Dr Vickramabahu Karunarathne
Sirisena and Mahinda, though one time clashed violently complaining that other is planning death, were both brought up in populism soaked in Sinhala racism against the upper class, English-speaking, liberal Ranil.
This political division is fundamental and irreconcilable. At the bottom of it all was the surge of personal relations between Ranil and Sirisena. Given their class backgrounds, and also their political divisions which continues to have deep relevance in the country, was unavoidable.
That means, the current crisis was written into the script, compelled by Sinhala fascism from the day Sirisena defeated incumbent ex-boss Mahinda in the presidential polls of January 2015. He grudgingly and swore in Ranil as Prime Minister in a politically amoral way as his action now has been ‘unconstitutional’ to his fascistic critics.
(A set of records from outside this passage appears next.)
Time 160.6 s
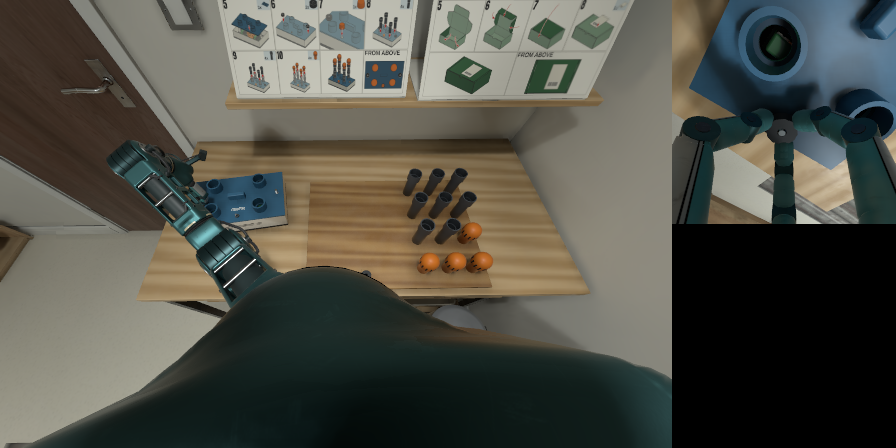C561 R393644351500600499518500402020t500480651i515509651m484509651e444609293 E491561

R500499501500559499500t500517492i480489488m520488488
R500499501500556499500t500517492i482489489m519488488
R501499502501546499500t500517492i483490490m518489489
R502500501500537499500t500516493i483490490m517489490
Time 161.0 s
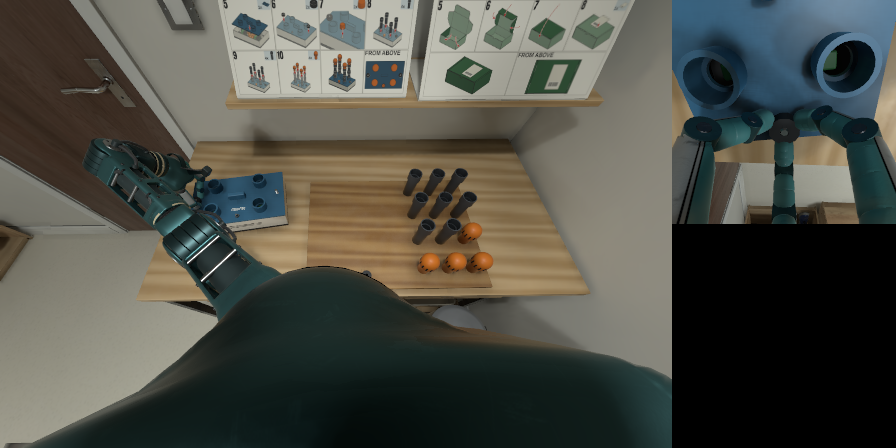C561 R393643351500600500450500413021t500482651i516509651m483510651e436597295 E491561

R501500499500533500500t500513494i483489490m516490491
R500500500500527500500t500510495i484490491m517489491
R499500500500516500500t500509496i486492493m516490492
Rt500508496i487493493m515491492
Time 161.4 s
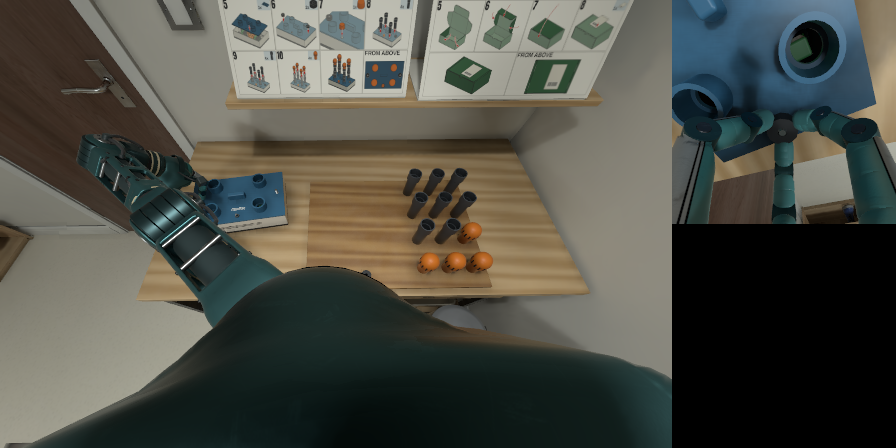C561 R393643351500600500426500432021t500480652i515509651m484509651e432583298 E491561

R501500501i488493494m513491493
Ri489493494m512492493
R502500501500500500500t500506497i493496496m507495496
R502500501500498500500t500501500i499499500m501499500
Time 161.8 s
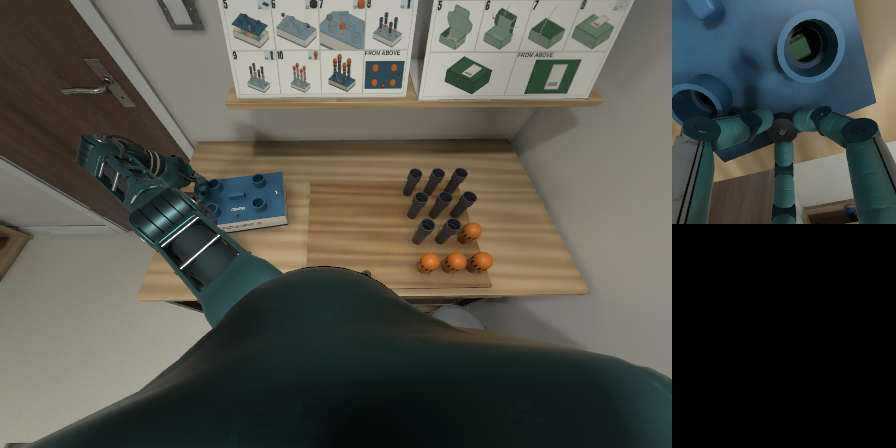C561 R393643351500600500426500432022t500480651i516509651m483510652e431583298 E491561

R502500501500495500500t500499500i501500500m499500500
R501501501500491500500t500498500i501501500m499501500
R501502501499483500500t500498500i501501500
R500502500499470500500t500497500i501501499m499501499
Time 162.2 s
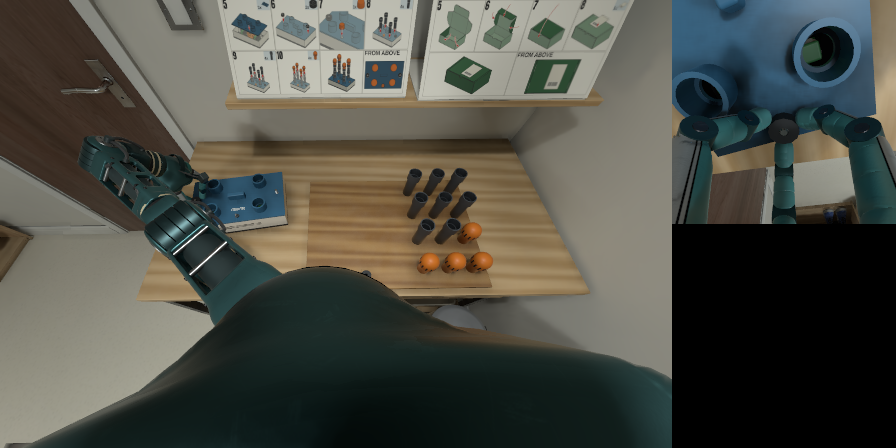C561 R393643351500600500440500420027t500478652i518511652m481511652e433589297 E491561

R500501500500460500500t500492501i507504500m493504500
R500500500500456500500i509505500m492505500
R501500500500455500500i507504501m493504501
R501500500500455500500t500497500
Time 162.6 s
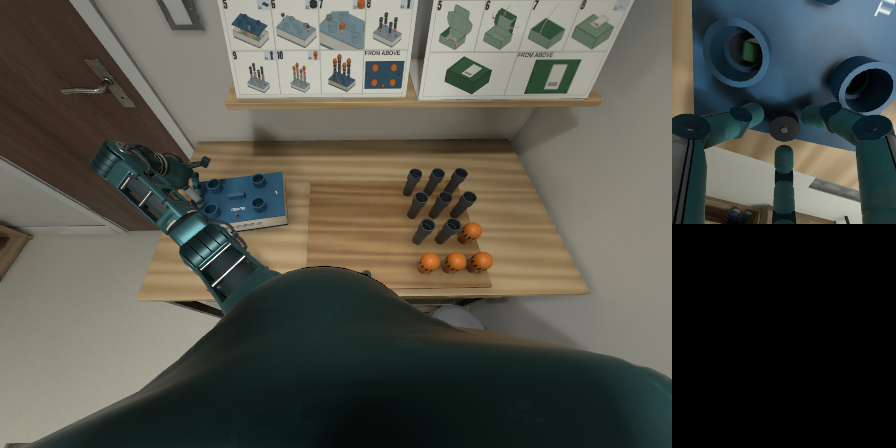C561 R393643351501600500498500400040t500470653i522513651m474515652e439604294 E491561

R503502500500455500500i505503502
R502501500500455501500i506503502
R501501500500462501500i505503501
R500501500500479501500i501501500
Sirisena has already clarified that his current action is sanctioned by the 19th Amendment to the Constitution.
Ranil suddenly finds himself, not only jobless but once again disconnected from Sinhala petty bourgeoisie. However he is now surrounded by social movements and Sama Samaja political movement with a base in the Sinhala society. On the other hand UNP Sinhala leaders have stood by him and agitations started in the entire country. Tamil and Muslim leaders have surged to show their good will to the liberal who stood for their rights against Sinhala faciasm. Of course not only do CBK, Sirisena and Mahinda , all top-rung leaders of SLFP leaders carry their petty bougeise Sinhala populism on their sleeves, against the upper class English-speaking, Liberalism of Ranil. As Sirisena readily conceded soon after ‘sacking’ Ranil, this ideological problem was among the causes for his drift with his Prime Minister. It’s a clearly clash of ideologies. Briefly, liberalism backed by the left- Samasamajists against fascistic Sinhala populism.
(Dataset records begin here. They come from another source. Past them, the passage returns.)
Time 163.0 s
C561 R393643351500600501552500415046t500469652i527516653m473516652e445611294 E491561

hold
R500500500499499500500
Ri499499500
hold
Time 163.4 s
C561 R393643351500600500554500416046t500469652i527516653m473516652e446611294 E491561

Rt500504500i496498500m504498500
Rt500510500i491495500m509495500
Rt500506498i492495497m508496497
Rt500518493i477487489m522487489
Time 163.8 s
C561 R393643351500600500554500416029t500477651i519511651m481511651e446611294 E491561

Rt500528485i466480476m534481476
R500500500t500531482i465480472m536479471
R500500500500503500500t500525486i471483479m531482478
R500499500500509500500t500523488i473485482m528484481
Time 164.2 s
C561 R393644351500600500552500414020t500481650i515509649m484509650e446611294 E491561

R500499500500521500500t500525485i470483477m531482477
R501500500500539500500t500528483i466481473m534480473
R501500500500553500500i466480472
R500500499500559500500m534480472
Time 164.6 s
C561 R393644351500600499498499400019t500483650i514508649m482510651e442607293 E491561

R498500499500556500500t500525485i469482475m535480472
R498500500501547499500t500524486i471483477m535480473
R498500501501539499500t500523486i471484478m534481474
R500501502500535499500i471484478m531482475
On Sirisena’s unilateral actions, be it of ‘sacking’ Ranil or now dissolving Parliament, the ‘international community’, those who follow parliament form of democracy appears to have been convinced that the President may not be correct, after all. after remaining quiet for a brief while, some of the western envoys whom Sirisena too briefed, like Ranil before him, began demanding that Mahinda face a trust / no-trust vote in Parliament, when it reconvenes after presidential prorogation on November 14. It was in line with UNP’s line, just as they had refused to acknowledge the latter’s ‘sacking’, earlier. If Sirisena had originally targeted Ranil and his ministerial colleagues for usurping the ‘collective responsibility’ of the Cabinet by taking unilateral initiatives, there were reasons. According to Sirisena camp followers, Ranil first committed Lanka to international deals, including those on ‘war crimes probe’ at UNHRC, and the debt-equity swap-deal on Hambantota Port, with China, without explaining the contents in detail to the President and the entire Cabinet.
Even on the more recent Ranil offer for India to develop the Eastern Terminal of the Colombo Port, post-sacking, the Sirisena camp went to town, saying that the former had no business to give the kind of ‘ unilateral commitment’ he claimed to have given Indian counterpart Narendra Modi. They clashed openly in a Cabinet meeting last month, where Sirisena is also reported to have talked about an Indian intelligence agency ROW plotting his assassination — a charge that he denied in a telephonic conversation with Prime Minister Modi. However there is no denying that despite best efforts, the numbers did not add up for Mahinda, despite his being a past master at the game from his first term as President. At the time, he caused the cross-over of 20 MPs belonging to UNP, to bolster his majority and reduce dependence on the 39-member left-nationalist JVP (Janatha Vimukthi Peramuna) ally. He also got the JVP split in the process, taking over its cadre and whatever vote-based into his fold. It did not happen this time.
Ranil’s UNP optimism derives from the international support it has from the parliament oriented countries, and also the rational urbanized masses, of course aroused by social media and social movements backed by Sama Samajists who are worried as much by a possible return of Mahinda for a longer term as by Sirisena’s ‘unilateral and unconstitutional’ actions, which they thought was not possible under the 19th Amendment of 2015; but now negated illegitimately. Battle has started and both sides appeal to their masses in a language filled with militaristic flavor as if a civil war is on the door step.